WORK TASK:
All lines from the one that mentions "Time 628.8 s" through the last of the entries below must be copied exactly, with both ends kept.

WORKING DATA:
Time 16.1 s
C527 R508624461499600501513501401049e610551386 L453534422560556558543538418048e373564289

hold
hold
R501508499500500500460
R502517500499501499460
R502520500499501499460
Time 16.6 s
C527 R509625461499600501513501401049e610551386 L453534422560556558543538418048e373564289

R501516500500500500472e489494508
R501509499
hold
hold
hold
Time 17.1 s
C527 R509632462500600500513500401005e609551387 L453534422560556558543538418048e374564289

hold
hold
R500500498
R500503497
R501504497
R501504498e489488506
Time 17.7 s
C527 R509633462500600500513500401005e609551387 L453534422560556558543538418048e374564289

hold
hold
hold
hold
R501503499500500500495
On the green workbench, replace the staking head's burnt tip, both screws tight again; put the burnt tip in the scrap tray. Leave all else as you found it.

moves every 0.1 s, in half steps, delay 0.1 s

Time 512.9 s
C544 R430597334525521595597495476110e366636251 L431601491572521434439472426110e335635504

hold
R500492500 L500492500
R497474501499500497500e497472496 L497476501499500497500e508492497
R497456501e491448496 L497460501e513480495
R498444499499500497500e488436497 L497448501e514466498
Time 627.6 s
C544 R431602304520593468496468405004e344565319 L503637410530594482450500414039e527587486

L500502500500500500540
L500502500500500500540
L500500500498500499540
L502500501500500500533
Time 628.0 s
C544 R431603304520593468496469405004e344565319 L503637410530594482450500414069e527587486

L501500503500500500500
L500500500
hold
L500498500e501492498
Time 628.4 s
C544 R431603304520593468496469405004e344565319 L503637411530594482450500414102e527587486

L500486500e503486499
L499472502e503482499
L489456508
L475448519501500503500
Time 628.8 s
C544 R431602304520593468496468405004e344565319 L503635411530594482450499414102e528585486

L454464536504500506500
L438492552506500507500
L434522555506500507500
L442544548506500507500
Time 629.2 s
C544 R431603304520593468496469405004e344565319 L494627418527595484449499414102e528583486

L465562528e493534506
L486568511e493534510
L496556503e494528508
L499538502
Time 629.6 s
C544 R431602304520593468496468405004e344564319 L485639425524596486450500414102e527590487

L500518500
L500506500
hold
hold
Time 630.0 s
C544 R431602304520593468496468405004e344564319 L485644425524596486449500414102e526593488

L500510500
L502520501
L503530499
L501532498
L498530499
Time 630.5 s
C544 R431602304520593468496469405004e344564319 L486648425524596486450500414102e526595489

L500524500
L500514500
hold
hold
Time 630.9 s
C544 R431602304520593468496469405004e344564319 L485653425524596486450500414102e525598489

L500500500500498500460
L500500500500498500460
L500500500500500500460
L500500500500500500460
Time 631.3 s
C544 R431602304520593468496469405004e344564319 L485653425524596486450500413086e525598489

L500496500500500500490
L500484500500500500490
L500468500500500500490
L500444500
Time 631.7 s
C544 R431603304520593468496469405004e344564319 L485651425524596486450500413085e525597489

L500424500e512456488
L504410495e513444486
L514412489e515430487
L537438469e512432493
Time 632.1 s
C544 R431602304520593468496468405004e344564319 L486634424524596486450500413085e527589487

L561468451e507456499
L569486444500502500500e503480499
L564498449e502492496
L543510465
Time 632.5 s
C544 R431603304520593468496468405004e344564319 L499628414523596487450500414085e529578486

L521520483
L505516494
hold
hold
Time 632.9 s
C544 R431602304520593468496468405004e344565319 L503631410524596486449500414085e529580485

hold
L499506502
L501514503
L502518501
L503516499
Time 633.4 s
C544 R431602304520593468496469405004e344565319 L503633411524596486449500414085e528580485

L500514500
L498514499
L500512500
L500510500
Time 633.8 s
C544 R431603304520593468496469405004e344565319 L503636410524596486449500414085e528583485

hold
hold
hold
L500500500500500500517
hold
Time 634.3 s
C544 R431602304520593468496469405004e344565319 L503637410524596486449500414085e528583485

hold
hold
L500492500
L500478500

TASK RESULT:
Time 628.8 s
C544 R431602304520593468496468405004e344565319 L503635411530594482450499414102e528585486

L454464536504500506500
L438492552506500507500
L434522555506500507500
L442544548506500507500
Time 629.2 s
C544 R431603304520593468496469405004e344565319 L494627418527595484449499414102e528583486

L465562528e493534506
L486568511e493534510
L496556503e494528508
L499538502
Time 629.6 s
C544 R431602304520593468496468405004e344564319 L485639425524596486450500414102e527590487

L500518500
L500506500
hold
hold
Time 630.0 s
C544 R431602304520593468496468405004e344564319 L485644425524596486449500414102e526593488

L500510500
L502520501
L503530499
L501532498
L498530499
Time 630.5 s
C544 R431602304520593468496469405004e344564319 L486648425524596486450500414102e526595489

L500524500
L500514500
hold
hold
Time 630.9 s
C544 R431602304520593468496469405004e344564319 L485653425524596486450500414102e525598489

L500500500500498500460
L500500500500498500460
L500500500500500500460
L500500500500500500460
Time 631.3 s
C544 R431602304520593468496469405004e344564319 L485653425524596486450500413086e525598489

L500496500500500500490
L500484500500500500490
L500468500500500500490
L500444500
Time 631.7 s
C544 R431603304520593468496469405004e344564319 L485651425524596486450500413085e525597489

L500424500e512456488
L504410495e513444486
L514412489e515430487
L537438469e512432493
Time 632.1 s
C544 R431602304520593468496468405004e344564319 L486634424524596486450500413085e527589487

L561468451e507456499
L569486444500502500500e503480499
L564498449e502492496
L543510465
Time 632.5 s
C544 R431603304520593468496468405004e344564319 L499628414523596487450500414085e529578486

L521520483
L505516494
hold
hold
Time 632.9 s
C544 R431602304520593468496468405004e344565319 L503631410524596486449500414085e529580485

hold
L499506502
L501514503
L502518501
L503516499
Time 633.4 s
C544 R431602304520593468496469405004e344565319 L503633411524596486449500414085e528580485

L500514500
L498514499
L500512500
L500510500
Time 633.8 s
C544 R431603304520593468496469405004e344565319 L503636410524596486449500414085e528583485

hold
hold
hold
L500500500500500500517
hold
Time 634.3 s
C544 R431602304520593468496469405004e344565319 L503637410524596486449500414085e528583485

hold
hold
L500492500
L500478500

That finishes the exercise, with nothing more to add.